Tahun 1898 adalah awal dirintisnya perkebunan karet di Asia oleh perusahaan The
Nort Borneo Trading Company. Tanaman yang menghasilkan lateks ini dimanfaatkan
oleh masyarakat untuk pembuatan bola tenis, alas kaki, tempat air, bola karet,
pakaian tahan air, dan karet penghapus sebagai penghasilan tambahan. Hevea brasiliensis yang tumbuh liar tingginya
dapat mencapai 40 m dan hidup lebih dari 100 tahun. Sedangkan untuk tanaman karet dewasa yang dibudidayakan mempunyai tinggi 15-25 m dengan umur relatif
singkat, yaitu 25-35 tahun. Batang tanaman biasanya tumbuh lurus dan memiliki
percabangan yang tinggi. Daun karet berwarna hijau. Apabila rontok warna daun
menjadi kuning atau merah. Tanaman karet umumnya rontok pada musim kemarau.
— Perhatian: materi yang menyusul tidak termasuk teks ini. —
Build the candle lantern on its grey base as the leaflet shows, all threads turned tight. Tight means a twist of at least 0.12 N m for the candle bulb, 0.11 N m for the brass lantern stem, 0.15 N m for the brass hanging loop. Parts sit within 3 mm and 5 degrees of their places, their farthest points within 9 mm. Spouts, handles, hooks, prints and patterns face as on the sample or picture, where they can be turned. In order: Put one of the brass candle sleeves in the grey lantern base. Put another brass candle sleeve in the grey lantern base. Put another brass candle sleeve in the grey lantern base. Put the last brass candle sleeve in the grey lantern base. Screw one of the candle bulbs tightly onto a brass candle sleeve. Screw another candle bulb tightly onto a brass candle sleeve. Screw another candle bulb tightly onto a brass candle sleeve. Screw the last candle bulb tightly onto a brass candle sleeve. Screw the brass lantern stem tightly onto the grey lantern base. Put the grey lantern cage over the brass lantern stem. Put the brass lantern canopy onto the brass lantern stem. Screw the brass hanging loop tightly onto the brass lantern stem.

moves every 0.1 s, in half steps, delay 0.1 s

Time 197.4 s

Daun karet terdiri atas tangkai utama dan tangkai anak daun. Tangkai utama
memiliki panjang 3-20 cm dan tangkai anak daun memiliki panjang 3-10 cm. Bunga karet terdiri atas bunga jantan dan
betina. Bunga betina berambut vilt dan ukurannya lebih besar dari bunga jantan
. Selain itu, bunga betina mengandung bakal buah yang beruang tiga. Kepala
putik yang akan dibuahi dalam posisi duduk berjumlah tiga buah. Bunga jantan
mempunyai sepuluh benang sari yang tersusun menjadi suatu tiang. Kepala sari
terbagi dalam dua karangan dengan susunan satu lebih tinggi dari yang lain.
Paling ujung adalah bakal buah yang tidak tumbuh sempurna.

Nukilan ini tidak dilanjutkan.